Les implications de cette crise administrative dépassent la simple anecdote bureaucratique. En instrumentalisant les services de l’État, les autorités congolaises dessinent les contours d’une nouvelle forme de répression. Le passeport, document vital pour tout engagement politique international, devient une arme de neutralisation massive. Une stratégie qui rappelle étrangement les heures sombres des régimes autoritaires, où le contrôle des mobilités servait de briseur d’ambitions contestataires.
Cette affaire met en lumière les dysfonctionnements chroniques de l’administration congolaise, régulièrement pointés du doigt par la société civile. Le lien partagé par les députés vers un article de Radio Okapi révélant « l’attente interminable des requérants de passeports » à Kinshasa vient étayer leur argumentaire. Faut-il y voir une simple inertie bureaucratique ou une volonté délibérée de museler toute voix discordante ?
La réaction des autorités provinciales se fait toujours attendre, alimentant les spéculations. Certains analystes y décèlent une tentative d’épuisement des forces oppositionnelles à l’approche des échéances électorales. D’autres évoquent une stratégie de fragmentation des alliances politiques naissantes. Reste que cette politique du bâton et de la carotte administrative pourrait se retourner contre ses instigateurs.
Au-delà des enjeux locaux, ce bras de fer politique questionne la crédibilité internationale de la RDC. Comment concilier les discours sur la modernisation de l’État avec ces pratiques d’un autre âge ? Les partenaires étrangers, souvent prompts à financer des programmes de bonne gouvernance, ferment-ils les yeux sur ces entorses répétées aux droits fondamentaux ?
La balle est désormais dans le camp de la justice congolaise.
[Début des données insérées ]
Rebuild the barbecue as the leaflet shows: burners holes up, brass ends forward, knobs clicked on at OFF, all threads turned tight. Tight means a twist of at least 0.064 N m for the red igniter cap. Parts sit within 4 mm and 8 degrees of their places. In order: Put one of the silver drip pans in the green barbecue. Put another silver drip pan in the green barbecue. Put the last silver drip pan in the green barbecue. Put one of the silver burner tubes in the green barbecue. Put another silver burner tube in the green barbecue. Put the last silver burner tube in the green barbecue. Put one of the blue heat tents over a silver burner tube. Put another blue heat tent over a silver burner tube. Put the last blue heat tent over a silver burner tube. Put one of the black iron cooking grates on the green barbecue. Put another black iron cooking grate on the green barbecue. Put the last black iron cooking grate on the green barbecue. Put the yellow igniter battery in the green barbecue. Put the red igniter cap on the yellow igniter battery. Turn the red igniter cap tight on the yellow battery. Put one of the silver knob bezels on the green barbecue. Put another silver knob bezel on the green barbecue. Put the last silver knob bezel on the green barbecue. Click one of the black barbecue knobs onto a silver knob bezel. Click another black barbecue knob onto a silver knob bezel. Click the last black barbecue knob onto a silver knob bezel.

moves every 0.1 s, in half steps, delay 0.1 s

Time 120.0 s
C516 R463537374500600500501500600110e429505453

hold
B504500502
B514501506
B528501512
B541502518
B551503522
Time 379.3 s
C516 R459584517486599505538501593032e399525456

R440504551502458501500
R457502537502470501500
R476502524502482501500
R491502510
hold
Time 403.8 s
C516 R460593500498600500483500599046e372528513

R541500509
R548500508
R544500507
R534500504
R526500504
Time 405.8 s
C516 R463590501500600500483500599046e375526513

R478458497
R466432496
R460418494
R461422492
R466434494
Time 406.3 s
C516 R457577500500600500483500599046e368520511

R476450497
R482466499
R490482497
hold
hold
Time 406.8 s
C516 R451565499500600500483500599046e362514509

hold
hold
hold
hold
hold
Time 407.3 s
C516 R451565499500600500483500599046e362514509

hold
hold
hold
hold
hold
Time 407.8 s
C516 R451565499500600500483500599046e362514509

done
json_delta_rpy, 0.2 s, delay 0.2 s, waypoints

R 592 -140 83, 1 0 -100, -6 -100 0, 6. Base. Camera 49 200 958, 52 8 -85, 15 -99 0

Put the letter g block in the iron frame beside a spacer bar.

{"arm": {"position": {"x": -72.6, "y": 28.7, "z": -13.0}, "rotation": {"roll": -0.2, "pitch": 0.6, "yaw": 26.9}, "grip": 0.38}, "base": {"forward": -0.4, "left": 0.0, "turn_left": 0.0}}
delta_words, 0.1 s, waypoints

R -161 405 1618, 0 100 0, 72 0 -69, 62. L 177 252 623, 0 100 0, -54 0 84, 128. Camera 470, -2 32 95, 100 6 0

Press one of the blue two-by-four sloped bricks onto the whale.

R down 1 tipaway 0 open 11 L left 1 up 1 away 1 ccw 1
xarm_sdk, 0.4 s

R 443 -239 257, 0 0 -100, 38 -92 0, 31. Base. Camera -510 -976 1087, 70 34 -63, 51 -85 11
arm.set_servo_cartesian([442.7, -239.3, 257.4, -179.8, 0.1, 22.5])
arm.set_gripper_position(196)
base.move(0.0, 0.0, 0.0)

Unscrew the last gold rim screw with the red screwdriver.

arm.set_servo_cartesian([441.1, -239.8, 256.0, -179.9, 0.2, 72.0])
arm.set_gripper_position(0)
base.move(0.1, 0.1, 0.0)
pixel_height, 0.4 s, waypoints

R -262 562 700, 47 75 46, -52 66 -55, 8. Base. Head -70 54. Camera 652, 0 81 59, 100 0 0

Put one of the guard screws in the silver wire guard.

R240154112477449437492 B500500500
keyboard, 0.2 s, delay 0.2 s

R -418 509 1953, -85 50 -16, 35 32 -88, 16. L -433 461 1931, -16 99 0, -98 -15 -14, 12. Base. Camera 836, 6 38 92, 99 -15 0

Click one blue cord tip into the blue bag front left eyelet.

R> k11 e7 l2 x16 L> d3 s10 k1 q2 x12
Les députés provinciaux annoncent des recours légaux pour « abus de pouvoir et entrave aux droits constitutionnels ». Mais dans un paysage judiciaire souvent accusé de partialité, cette voie offrira-t-elle une réelle issue ? L’affaire pourrait bien devenir le symbole des contradictions d’un régime tiraillé entre aspirations démocratiques et réflexes autoritaires.
Alors que la détention des opposants approche le seuil critique des six mois, la communauté internationale observe avec attention. Les prochaines semaines seront cruciales : soit le pouvoir congolais rectifie le tir pour préserver son image, soit il assume ouvertement ce virage répressif. Dans les deux cas, l’équilibre politique fragile du Katanga risque d’en sortir durablement affecté.